Saturday, October 8

Harriet Miers: A Personal Endorsement

After listening to various opinions, and evaluating the facts we know so far, I am cautiously endorsing Bush's nomination of Harriet Miers to the Supreme Court. I posted a round up of key opinions here. These are my reasons.
  1. The negative stories that have come out, such as donations to the Democrats, have been reasonably addressed by those that know Miers best.
  2. Those who have spoken of her faith, character, and commitment to values are trustworthy people who know her well and know her personally.
  3. As Dr. Dobson asserts, Bush has not gone wrong on his nominations, so I am trusting he is making a solid choice in Miers. Also, I am taking into consideration Dr. Dobson's trustworthy opinions, and the facts he is privy to regarding Miers.
  4. She is professionally qualified. While I believe there could have been more qualified nominees, I cannot pretend to understand or know the political battle that these nominees face, and have to acknowledge that Bush may be making the smartest choice--a qualified, solid originalist conservative who can pass through the Senate.
I am not advocating blind trust of Bush or the party line, nor am I advocating ignorance of the issue of qualifications. I am saying that looking at over all information, with what I know today, I am in favor of her nomination.

I liked what Marvin Olasky had to say:

Will her compass needle turn to Washington's heavy metal once a lifetime court position is in hand and constraints are off? No one knows for sure but it seems unlikely. Mr. Hecht says she's not a social butterfly who will be swayed by Washington dinner table conversation: "She goes to the dinners she's supposed to go to. She's not on the social circuit."

Her administration colleague says she's not going to pay much mind to the good reviews she could receive from top law journals and Ivy League law professors if she were to move leftward. Ms. Miers has never run in those circles and "of the hundreds of people I knew in the White House, she's almost uniquely unaffected by Potomac fever." That's because, her friends say, she's centered on Christ.

Her friends point to her Christ-like service. Rob Mowrey, 53, an attorney who worked with Ms. Miers at their Dallas law firm and has known her since 1979, talks about how in the 1990s, with an aged mom suffering from dementia, "Harriet moved her mother not only into her own house but into her bedroom, because her mother would wake up in the night and be distraught if she wasn't right there."

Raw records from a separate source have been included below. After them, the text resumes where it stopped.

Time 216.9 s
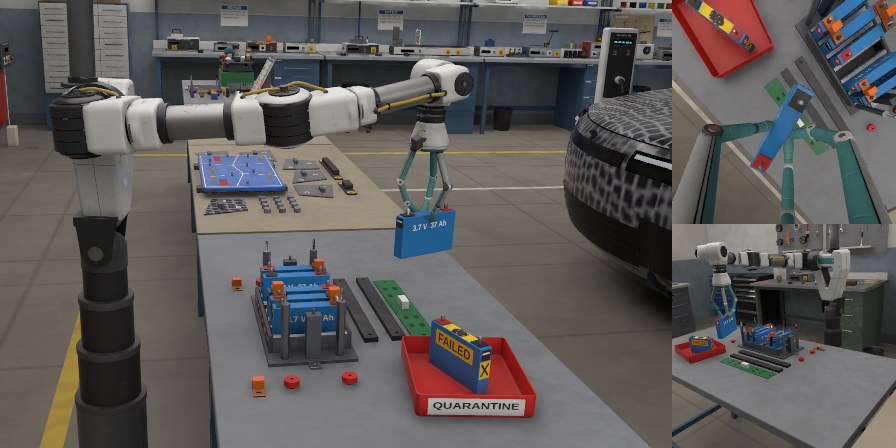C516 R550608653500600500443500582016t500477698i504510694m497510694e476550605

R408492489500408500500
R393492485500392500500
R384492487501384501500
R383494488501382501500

Judge Kinkeade praises Ms. Miers as "a great lawyer with perfect ethics" who's willing to sacrifice herself for others. When the Texas Lottery Commission was a corrupt mess, he says, the non-gambling Ms. Miers agreed to clean it up; the judge says, "I wouldn't have taken that job if you put a shotgun on me." He says she led the fight years ago to get Dallas lawyers to do pro bono work, and led by example by volunteering to help Exodus Ministries, a Dallas organization that helps ex-prisoners to get a life outside jail.

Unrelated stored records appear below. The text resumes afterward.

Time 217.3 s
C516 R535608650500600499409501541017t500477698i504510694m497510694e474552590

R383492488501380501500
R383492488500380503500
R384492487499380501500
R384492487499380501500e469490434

Also, I have taken into careful consideration the endorsement by Hugh Hewitt, who understand the issue better through his experience as a lawyer and someone how has been inside the White House.

Harriet Miers isn't a Justice Souter pick, so don't be silly. It is a solid, B+ pick. The first President Bush didn't know David Souter, but trusted Chief of Staff Sunnunu and Senator Rudman. The first President Bush got burned badly because he trusted the enthusiasm of others.

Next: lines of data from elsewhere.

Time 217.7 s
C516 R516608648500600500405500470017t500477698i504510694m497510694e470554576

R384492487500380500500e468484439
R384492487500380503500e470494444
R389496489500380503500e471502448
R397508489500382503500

The second President Bush knows Harriet Miers, and knows her well. The White House Counsel is an unknown to most SCOTUS observers, but not to the president, who has seen her at work for great lengths of years and in very different situations, including as an advisor in wartime. Leonard Leo is very happy with the choice, which ought to be enough for most conservatives.

As I wrote last night, Judges Luttig and McConnell are the most qualified nominees out there, but I think from the start that the president must have decided that this seat would be given to a woman, and it is very hard to argue that she is not the most qualified woman to be on the SCOTUS for the simple reason that she has been in the White House for many years.

Finally, probably the strongest influence on my decision to endorse are Dr. James Dobson's words.
"We welcome the president's nomination of Harriet Miers to the U.S. Supreme Court. He pledged emphatically during his campaign to appoint judges who will interpret the law rather than create it. He also promised to select competent judges who will 'not use the bench to write social policy.' To this point, President Bush's appointments to the federal bench appear to have been remarkably consistent with that stated philosophy. Based on the information known generally about Harriet Miers, and President Bush's personal knowledge of her, we believe that she will not prove to be a lone exception.

"On the other hand, one cannot know absolutely about matters of integrity and philosophy until a jurist is given the tremendous power and influence of their position. As Lord Acton said: 'Power corrupts, and absolute power corrupts absolutely.' Sadly, that seems to have happened to Justices Souter and Kennedy. All we can say now is that Harriet Miers appears to be an outstanding nominee for the Supreme Court.

"We look forward to learning more about her at the confirmation hearings."

Make sure to listen to his radio show. You can podcast through OnePlace.com here. I am confident she will be confirmed by the Senate.